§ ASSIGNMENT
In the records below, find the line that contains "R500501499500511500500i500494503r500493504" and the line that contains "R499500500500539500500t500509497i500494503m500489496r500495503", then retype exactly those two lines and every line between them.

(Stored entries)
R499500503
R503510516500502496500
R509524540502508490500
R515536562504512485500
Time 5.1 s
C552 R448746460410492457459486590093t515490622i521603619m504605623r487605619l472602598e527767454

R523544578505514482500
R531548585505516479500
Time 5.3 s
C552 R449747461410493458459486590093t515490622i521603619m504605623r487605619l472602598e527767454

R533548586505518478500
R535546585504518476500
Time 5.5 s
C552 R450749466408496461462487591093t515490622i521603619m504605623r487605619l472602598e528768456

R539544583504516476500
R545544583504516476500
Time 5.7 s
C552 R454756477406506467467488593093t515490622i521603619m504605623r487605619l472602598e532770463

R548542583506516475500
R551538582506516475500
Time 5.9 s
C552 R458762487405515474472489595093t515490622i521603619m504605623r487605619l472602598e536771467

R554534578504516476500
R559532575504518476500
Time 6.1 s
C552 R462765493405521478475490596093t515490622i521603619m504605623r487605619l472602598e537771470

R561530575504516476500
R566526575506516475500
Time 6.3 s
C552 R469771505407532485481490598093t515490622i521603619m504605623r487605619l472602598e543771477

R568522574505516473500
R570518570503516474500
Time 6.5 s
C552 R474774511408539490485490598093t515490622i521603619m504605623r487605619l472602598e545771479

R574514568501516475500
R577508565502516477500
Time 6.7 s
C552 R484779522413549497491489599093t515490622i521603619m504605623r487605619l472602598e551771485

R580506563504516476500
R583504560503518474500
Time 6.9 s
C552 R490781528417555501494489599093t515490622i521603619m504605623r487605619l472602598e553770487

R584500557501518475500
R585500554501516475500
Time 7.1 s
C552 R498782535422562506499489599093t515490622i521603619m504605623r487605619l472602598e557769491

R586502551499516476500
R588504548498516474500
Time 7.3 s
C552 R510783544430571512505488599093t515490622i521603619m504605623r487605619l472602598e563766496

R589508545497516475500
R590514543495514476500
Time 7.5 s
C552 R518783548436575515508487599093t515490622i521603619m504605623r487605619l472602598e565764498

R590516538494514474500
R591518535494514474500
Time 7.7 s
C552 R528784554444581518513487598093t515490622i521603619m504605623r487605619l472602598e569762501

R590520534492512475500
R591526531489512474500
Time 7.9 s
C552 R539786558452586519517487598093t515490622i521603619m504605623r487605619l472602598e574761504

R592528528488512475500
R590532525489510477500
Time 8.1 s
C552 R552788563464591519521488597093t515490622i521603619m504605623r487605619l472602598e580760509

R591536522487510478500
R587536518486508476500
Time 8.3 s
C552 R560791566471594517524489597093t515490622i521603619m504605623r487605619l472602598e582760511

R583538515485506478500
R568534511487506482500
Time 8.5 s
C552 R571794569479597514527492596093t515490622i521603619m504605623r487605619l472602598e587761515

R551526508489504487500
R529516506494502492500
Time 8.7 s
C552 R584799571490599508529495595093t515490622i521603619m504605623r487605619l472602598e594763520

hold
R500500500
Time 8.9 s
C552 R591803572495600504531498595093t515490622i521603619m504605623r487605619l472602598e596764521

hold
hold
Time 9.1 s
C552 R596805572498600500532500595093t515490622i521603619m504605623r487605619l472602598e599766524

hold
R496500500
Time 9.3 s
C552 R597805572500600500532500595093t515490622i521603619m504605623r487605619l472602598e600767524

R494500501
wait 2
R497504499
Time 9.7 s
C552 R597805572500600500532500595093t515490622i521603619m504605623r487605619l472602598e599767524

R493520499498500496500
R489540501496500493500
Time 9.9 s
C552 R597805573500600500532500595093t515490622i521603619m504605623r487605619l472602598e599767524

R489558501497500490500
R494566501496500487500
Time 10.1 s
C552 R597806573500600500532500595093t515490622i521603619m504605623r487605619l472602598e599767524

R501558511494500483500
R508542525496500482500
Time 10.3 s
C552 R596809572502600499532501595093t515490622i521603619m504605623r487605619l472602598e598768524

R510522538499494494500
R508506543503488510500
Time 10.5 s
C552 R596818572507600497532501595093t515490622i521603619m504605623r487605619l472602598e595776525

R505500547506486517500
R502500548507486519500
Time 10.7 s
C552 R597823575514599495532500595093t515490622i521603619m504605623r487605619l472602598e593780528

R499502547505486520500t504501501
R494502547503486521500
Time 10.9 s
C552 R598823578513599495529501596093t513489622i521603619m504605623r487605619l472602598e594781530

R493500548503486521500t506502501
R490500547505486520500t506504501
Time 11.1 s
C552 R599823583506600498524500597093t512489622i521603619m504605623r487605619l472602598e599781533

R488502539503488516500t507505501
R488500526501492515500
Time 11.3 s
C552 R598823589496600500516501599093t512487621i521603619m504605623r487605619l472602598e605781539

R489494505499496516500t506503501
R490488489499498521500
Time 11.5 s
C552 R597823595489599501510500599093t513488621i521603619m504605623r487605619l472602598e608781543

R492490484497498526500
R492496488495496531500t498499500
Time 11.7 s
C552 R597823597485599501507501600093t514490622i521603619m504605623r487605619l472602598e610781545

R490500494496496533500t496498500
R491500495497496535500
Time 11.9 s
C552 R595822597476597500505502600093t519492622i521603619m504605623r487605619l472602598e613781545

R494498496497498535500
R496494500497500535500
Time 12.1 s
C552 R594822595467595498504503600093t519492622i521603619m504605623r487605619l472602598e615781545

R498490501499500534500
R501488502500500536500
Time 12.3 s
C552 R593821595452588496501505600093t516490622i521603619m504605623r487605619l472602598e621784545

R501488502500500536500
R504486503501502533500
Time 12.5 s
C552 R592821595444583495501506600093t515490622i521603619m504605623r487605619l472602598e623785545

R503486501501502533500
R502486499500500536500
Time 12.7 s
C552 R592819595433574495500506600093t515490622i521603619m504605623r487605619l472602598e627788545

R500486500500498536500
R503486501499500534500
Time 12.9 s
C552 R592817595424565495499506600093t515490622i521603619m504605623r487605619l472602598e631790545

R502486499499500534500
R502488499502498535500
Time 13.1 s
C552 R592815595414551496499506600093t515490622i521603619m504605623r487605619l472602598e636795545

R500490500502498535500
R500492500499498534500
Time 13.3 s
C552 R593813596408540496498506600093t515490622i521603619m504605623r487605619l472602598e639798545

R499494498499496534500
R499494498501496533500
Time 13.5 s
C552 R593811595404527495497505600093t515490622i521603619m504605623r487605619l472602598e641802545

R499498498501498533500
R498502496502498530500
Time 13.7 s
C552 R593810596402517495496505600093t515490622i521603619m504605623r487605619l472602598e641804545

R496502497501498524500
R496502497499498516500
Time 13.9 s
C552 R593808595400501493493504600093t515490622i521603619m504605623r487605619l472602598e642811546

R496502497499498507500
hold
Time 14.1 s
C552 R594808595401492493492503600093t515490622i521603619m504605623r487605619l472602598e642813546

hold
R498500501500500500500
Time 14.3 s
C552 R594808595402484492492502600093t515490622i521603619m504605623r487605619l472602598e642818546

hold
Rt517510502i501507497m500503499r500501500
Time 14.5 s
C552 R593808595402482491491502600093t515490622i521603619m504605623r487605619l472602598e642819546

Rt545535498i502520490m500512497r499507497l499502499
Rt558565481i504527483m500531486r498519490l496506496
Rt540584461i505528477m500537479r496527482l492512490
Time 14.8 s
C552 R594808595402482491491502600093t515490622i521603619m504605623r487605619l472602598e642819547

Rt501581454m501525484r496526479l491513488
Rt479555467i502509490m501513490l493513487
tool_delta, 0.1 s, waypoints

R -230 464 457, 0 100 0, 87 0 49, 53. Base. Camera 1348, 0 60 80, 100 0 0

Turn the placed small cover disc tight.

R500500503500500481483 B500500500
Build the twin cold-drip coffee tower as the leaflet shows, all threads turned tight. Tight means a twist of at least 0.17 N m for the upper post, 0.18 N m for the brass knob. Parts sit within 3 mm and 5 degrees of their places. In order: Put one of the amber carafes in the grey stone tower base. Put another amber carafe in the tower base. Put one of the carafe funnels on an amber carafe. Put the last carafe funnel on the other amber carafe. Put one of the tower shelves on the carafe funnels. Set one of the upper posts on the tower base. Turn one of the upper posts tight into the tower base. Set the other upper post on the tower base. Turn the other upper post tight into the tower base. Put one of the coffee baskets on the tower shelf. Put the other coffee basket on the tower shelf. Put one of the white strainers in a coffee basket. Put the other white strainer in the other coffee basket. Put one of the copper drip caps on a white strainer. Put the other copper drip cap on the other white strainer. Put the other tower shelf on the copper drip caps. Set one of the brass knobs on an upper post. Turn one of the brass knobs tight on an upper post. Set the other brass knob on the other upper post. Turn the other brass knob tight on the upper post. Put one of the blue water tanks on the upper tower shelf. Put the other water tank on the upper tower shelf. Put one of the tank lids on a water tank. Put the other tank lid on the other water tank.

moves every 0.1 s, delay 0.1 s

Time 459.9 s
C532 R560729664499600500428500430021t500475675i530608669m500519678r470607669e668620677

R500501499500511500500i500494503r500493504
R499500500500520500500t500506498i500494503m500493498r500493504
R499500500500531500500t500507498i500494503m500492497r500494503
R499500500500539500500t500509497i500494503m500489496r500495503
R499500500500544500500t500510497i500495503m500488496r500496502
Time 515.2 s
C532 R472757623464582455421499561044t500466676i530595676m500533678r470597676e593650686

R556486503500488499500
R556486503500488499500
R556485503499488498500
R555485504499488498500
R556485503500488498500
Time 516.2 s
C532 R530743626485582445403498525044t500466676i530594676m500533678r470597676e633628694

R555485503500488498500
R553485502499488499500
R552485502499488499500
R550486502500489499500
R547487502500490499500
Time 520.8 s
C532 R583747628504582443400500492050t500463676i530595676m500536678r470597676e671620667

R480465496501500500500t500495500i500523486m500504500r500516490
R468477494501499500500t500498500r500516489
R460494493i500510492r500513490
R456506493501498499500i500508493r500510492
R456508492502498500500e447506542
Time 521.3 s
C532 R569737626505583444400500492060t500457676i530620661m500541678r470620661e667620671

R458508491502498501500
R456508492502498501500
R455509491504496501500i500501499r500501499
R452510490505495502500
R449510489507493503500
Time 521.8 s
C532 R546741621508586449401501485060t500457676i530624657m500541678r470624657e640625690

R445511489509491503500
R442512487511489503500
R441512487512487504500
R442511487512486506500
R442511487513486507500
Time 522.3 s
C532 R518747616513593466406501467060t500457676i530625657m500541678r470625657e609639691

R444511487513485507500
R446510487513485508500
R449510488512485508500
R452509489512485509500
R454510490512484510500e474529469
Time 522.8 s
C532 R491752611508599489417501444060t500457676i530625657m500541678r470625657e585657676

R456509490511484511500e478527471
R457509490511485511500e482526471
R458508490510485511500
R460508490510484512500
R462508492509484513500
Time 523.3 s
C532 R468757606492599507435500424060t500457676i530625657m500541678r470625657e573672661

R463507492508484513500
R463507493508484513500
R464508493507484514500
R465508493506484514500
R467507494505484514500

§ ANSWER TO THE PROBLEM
R500501499500511500500i500494503r500493504
R499500500500520500500t500506498i500494503m500493498r500493504
R499500500500531500500t500507498i500494503m500492497r500494503
R499500500500539500500t500509497i500494503m500489496r500495503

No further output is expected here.